Decisão · STJ

STJ AgInt nos EDcl no AREsp 2688432 / RJ

Rel. Ministro RICARDO VILLAS BÔAS CUEVA (1147)T3 - TERCEIRA TURMAjulgado em 2026-05-18publicado em 2026-05-21
CONSUMIDOR
AGRAVO INTERNO NOS EMBARGOS DE DECLARAÇÃO NO AGRAVO EM RECURSO ESPECIAL. OMISSÃO NO ACÓRDÃO RECORRIDO. INEXISTÊNCIA. CERCEAMENTO DE DEFESA. NECESSIDADE DE PRODUÇÃO DE PROVAS. SÚMULA Nº 7/STJ. TRATAMENTO MÉDICO. RECUSA INDEVIDA PELA OPERADORA. DANOS MORAIS. ROL DA ANS. TAXATIVIDADE. IRRELEVÂNCIA. HONORÁRIOS ADVOCATÍCIOS. SUCUMBÊNCIA DE CADA PARTE. REEXAME DE PROVAS. SÚMULA Nº 7/STJ. 1. Não há falar em negativa de prestação jurisdicional se o tribunal de origem motiva adequadamente sua decisão, solucionando a controvérsia com a aplicação do direito que entende cabível à hipótese, apenas em sentido inverso aos interesses da parte. 2. Chegar a uma conclusão diversa da encontrada pelo acórdão recorrido, quanto à desnecessidade de produção de provas, encontra óbice na Súmula nº 7/STJ. 3. A jurisprudência do Superior Tribunal de Justiça é firme no sentido de que a recusa indevida, pela operadora de plano de saúde, de autorizar a cobertura financeira de tratamento médico a que esteja legal ou contratualmente obrigada, enseja danos morais na hipótese de agravamento da condição de dor, abalo psicológico e demais prejuízos à saúde já fragilizada do paciente. 4. Esta Corte Superior possui entendimento no sentido de que é obrigatório o custeio de exames e procedimentos para o tratamento de câncer pelos planos de saúde, como é o caso dos autos, em que o recorrido foi diagnosticado com adenocarcinoma de pulmão na junção retossigmoide, sendo irrelevante a discussão a respeito da natureza taxativa ou exemplificativa do Rol da ANS. 5. É inviável, em recurso especial, a revisão do grau de sucumbência em que autor e réu saíram vencedores ou vencidos na demanda, porquanto implicaria análise do conteúdo fático-probatório dos autos, a atrair a incidência da Súmula nº 7/STJ. 6. Agravo interno não provido.
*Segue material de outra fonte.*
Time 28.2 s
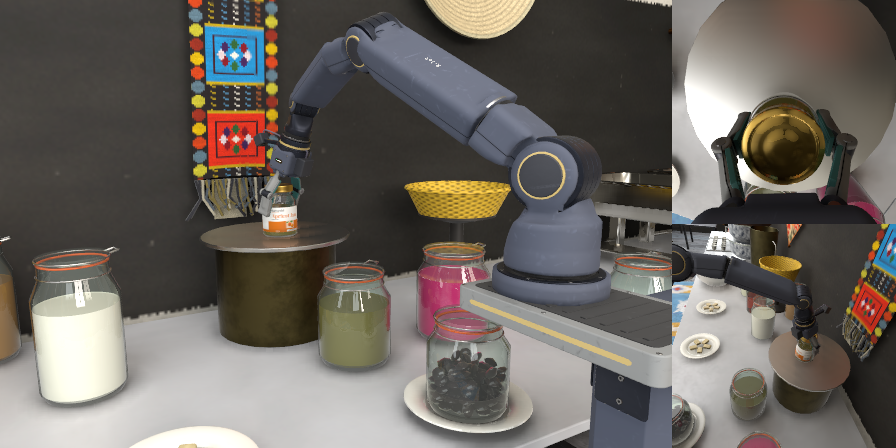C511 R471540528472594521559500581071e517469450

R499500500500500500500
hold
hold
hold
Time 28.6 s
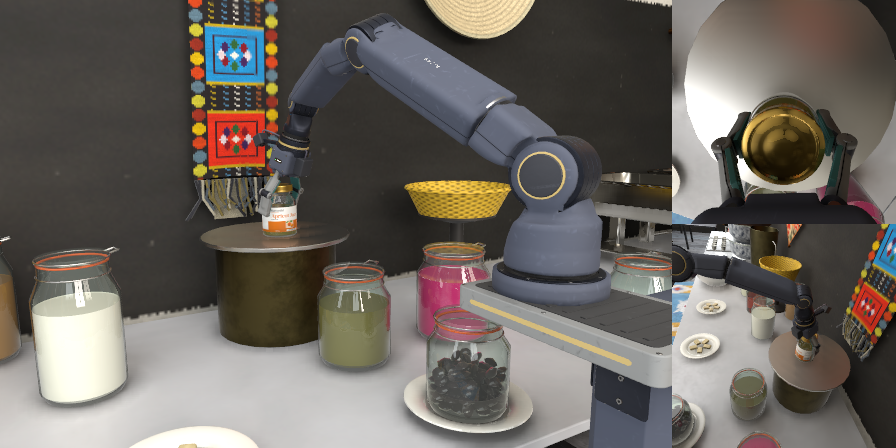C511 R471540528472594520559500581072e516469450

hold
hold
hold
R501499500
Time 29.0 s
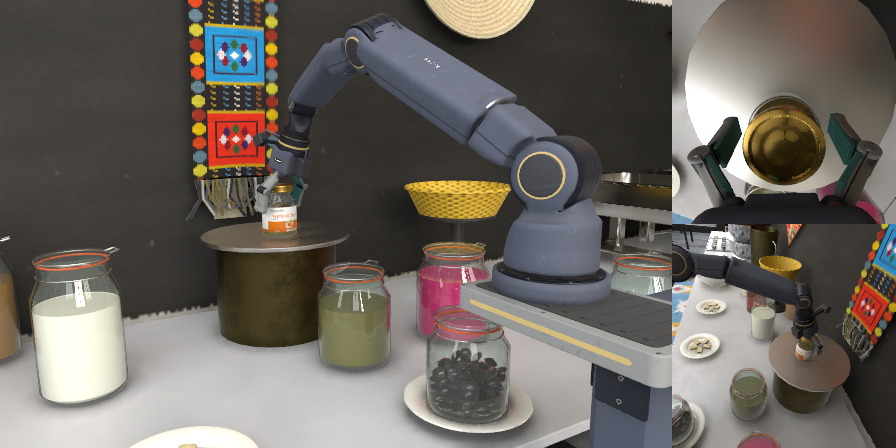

ACÓRDÃO Vistos e relatados estes autos em que são partes as acima indicadas, acordam os Ministros da TERCEIRA TURMA do Superior Tribunal de Justiça, em Sessão Virtual de 12/05/2026 a 18/05/2026, por unanimidade, negar provimento ao recurso, nos termos do voto do Sr. Ministro Relator. Os Srs. Ministros Moura Ribeiro, Daniela Teixeira, Nancy Andrighi e Humberto Martins votaram com o Sr. Ministro Relator. Presidiu o julgamento a Sra. Ministra Daniela Teixeira.